Black history is American history. This acknowledgment should not motivate us to call for an elimination of black history month, although Carter G. Woodson did not intend for Negro History Week to be a perpetual celebration; it should rather encourage us to remember that Black History Month emerged because blacks (and many others) were historically discriminated against. Underscoring that discrimination was their exclusion from full participation in the American dream, a dream for which many blacks died valiantly in America's wars. It is also a dream which many blacks struggled to perfect, especially the nation's traditions of liberty and justice, the right to an education and fair representation.

At this auspicious moment in history, black history when understood as American history, points in two directions. It reminds us that the drama of history contains contradictions-the good and the bad. It reminds us of a tragic past and calls us to be suspicious of what the theologian Reinhold Niebuhr, in The Irony of American History (1952), has called "our dreams of managing history;" our dreams of managing the future. It reminds us that our insight into history and the future is always partial, limited, and ambiguous and sometimes includes dreams that can exclude the dreams of others.

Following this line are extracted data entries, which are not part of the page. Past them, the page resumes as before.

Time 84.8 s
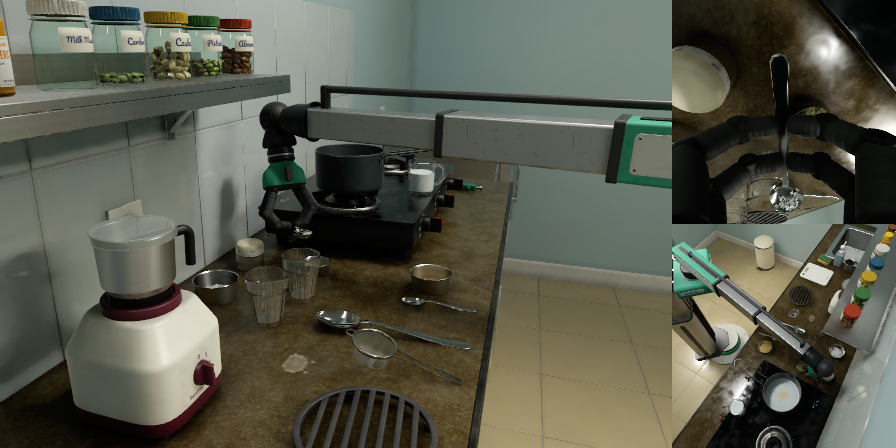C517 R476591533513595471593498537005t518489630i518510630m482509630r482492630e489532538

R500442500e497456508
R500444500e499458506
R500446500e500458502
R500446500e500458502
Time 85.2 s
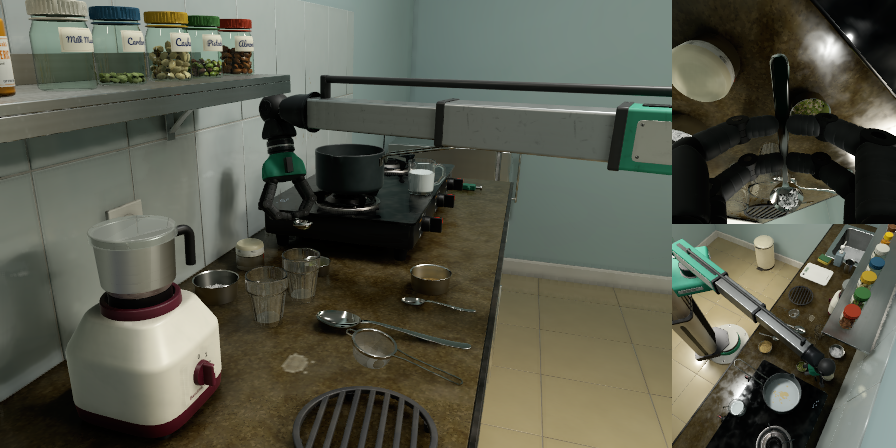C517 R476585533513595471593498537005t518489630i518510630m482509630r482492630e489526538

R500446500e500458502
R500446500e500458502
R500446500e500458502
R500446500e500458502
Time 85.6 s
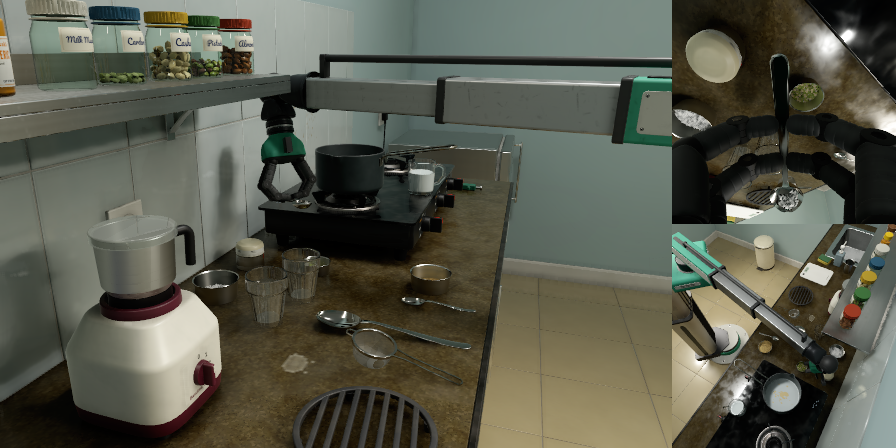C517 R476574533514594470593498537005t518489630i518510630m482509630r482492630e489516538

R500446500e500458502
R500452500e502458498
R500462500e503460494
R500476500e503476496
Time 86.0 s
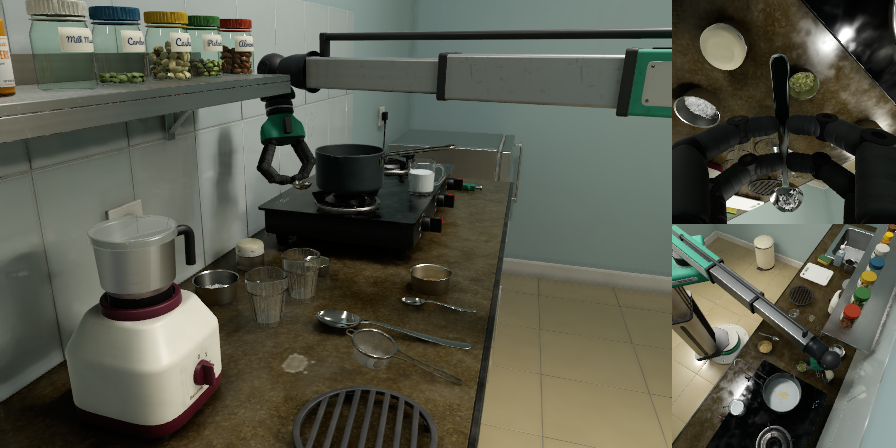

In 1890 this type of provincial view of civilization led a young scholar named W.E.B. Du Bois to challenge the nation in his commencement address at Harvard University. Alluding to another important time in the history of the young republic, Du Bois, in a speech called "Jefferson Davis as a Representative of Civilization," used the figure of Jefferson Davis to personify the type of civilization Davis's life represented. In Du Bois's eyes Davis embodied ideals the nation itself cherished. He described Davis as a Teutonic hero, a strong man, a soldier, an example of "individualism coupled with the rule of might." However, these ideals, though not wholly evil or devoid of truth, were incomplete and made Davis, according to Du Bois, "the peculiar champion of a people fighting to be free in order that another people should not be free." In Du Bois's words, "the Teutonic met civilization and crushed it-the Negro met civilization and was crushed by it."

Not surprisingly, the doctrine of the strong man as the whole man needs to be checked by complementary ideals. Rather than a nation that prides itself on power and its military prowess maybe we will see a new nation emerge that honors service, dialogue, humility, and hope. Black history can be a reminder that points in this direction. It reminds us all of a more hopeful future, although it remains cautioned by the experience of the past. Perhaps we can consider President Barack Obama as a representative of this civilization since his personal story includes many of the complementary ideals Du Bois considered to be absent from the civilization represented by Jefferson Davis. Perhaps such ideals where all people no matter what race, religion, class, or nation are viewed as brothers, sisters, and neighbors can inspire us all to look hopefully-but more humbly-toward the future, not in an effort to manage the future, but to face its challenges no matter what they may be.